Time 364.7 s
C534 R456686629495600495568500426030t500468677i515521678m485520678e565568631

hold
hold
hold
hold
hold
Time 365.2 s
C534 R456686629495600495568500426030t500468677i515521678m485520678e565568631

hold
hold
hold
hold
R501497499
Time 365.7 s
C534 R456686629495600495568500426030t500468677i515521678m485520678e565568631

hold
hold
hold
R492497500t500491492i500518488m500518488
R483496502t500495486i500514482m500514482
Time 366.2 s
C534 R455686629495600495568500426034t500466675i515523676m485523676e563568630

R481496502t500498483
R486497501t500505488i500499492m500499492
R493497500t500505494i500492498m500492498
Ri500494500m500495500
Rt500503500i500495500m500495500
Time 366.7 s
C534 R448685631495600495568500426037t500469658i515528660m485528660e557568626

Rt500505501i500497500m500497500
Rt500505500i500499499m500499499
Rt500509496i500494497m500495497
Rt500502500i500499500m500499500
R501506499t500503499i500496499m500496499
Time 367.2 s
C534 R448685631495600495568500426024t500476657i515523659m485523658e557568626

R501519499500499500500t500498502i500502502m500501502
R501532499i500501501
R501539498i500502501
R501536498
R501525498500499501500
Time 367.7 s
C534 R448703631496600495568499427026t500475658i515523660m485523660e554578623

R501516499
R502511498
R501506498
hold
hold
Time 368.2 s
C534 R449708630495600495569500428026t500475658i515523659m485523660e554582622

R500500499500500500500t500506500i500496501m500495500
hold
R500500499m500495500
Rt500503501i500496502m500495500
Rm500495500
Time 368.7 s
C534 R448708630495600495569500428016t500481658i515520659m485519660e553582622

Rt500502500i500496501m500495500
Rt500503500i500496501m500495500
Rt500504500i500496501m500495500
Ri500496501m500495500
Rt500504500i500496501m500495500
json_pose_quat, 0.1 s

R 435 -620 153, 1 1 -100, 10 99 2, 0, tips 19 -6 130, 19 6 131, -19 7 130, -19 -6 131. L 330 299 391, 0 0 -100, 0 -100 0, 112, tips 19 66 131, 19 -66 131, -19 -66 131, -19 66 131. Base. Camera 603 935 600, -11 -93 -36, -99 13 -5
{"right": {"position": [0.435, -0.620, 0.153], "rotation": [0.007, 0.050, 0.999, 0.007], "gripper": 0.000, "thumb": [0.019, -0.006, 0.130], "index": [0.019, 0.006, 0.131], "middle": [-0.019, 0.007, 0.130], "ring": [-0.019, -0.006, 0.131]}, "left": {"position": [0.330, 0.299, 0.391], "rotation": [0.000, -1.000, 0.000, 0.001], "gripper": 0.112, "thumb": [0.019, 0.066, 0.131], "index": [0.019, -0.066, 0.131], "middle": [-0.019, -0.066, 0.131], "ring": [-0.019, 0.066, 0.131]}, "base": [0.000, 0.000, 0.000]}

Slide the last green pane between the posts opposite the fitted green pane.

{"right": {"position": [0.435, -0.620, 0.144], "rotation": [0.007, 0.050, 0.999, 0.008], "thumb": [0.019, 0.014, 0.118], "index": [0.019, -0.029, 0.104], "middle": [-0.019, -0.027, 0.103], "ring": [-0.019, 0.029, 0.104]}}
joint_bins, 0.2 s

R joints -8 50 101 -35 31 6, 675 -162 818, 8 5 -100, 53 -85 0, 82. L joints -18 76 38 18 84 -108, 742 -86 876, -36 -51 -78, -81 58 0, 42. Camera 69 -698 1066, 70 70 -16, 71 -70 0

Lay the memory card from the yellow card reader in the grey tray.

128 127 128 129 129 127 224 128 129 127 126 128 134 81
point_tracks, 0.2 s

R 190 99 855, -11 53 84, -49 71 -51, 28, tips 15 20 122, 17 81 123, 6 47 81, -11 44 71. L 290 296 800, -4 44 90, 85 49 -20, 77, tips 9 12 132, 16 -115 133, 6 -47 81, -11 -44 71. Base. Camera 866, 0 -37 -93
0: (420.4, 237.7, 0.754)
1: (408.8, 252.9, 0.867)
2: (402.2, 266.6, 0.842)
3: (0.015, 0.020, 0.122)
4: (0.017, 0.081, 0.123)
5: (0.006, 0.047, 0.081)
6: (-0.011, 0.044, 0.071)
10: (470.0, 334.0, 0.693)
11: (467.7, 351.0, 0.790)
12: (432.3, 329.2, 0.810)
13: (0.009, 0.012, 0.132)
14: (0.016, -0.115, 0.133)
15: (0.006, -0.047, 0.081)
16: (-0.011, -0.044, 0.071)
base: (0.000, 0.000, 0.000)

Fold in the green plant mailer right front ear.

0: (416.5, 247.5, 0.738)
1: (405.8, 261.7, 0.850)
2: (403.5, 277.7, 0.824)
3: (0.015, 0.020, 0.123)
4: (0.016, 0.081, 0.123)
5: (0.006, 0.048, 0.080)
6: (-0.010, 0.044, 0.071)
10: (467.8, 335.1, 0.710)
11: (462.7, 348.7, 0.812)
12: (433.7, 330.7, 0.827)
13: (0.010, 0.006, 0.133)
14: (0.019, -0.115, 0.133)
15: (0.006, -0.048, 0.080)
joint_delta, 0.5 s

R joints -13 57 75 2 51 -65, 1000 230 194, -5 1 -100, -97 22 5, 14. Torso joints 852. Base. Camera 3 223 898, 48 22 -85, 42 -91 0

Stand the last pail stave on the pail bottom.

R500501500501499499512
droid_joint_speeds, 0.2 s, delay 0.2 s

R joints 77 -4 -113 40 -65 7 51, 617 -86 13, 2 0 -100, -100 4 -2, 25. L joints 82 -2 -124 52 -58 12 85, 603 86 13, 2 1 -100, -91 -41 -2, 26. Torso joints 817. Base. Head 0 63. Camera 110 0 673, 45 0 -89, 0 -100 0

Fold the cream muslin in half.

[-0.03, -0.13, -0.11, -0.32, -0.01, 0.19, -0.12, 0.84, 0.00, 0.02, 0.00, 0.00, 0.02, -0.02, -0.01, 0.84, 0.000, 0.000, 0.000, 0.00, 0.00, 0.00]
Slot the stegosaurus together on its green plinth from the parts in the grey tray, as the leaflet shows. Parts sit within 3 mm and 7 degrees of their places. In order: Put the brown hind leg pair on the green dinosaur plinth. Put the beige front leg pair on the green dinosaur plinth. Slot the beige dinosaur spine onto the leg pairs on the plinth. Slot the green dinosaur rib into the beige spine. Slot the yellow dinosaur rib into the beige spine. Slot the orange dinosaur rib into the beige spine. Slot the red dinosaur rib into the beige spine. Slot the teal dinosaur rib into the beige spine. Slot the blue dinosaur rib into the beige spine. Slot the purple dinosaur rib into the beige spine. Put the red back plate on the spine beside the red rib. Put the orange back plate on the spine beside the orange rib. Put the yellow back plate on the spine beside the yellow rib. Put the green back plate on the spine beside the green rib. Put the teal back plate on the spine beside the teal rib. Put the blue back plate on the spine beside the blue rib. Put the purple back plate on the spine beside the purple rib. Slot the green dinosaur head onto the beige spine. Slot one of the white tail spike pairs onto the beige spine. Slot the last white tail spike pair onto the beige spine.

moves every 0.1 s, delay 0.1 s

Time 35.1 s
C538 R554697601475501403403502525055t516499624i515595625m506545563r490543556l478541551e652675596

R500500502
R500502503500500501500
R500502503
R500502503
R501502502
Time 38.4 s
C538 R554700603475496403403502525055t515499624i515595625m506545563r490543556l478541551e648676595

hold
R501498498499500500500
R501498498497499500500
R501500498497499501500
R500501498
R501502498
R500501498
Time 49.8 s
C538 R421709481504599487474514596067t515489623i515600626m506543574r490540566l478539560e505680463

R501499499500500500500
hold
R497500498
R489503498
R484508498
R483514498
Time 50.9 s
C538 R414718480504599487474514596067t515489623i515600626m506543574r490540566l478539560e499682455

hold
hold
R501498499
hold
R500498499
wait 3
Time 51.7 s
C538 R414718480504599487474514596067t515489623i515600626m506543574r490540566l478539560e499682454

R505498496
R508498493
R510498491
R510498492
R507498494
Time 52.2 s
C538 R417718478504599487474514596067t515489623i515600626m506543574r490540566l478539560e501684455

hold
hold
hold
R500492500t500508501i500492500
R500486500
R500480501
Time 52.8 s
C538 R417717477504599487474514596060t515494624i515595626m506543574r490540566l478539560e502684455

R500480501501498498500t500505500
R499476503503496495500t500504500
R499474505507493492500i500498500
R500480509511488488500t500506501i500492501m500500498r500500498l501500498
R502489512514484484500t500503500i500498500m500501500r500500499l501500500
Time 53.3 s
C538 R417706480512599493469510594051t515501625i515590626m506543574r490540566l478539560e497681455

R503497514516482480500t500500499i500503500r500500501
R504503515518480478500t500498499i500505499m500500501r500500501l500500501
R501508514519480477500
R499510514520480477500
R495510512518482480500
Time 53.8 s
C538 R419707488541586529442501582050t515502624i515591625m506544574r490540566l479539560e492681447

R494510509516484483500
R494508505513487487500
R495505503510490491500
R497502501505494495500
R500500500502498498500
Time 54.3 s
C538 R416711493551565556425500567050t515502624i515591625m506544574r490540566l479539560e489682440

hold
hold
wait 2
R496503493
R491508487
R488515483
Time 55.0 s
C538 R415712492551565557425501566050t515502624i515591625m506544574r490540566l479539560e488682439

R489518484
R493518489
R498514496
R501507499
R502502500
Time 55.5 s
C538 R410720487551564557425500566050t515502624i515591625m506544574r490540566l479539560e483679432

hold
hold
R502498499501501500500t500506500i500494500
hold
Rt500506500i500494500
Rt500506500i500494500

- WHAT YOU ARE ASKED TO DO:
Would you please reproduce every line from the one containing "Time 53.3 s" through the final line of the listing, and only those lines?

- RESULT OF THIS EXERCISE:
Time 53.3 s
C538 R417706480512599493469510594051t515501625i515590626m506543574r490540566l478539560e497681455

R503497514516482480500t500500499i500503500r500500501
R504503515518480478500t500498499i500505499m500500501r500500501l500500501
R501508514519480477500
R499510514520480477500
R495510512518482480500
Time 53.8 s
C538 R419707488541586529442501582050t515502624i515591625m506544574r490540566l479539560e492681447

R494510509516484483500
R494508505513487487500
R495505503510490491500
R497502501505494495500
R500500500502498498500
Time 54.3 s
C538 R416711493551565556425500567050t515502624i515591625m506544574r490540566l479539560e489682440

hold
hold
wait 2
R496503493
R491508487
R488515483
Time 55.0 s
C538 R415712492551565557425501566050t515502624i515591625m506544574r490540566l479539560e488682439

R489518484
R493518489
R498514496
R501507499
R502502500
Time 55.5 s
C538 R410720487551564557425500566050t515502624i515591625m506544574r490540566l479539560e483679432

hold
hold
R502498499501501500500t500506500i500494500
hold
Rt500506500i500494500
Rt500506500i500494500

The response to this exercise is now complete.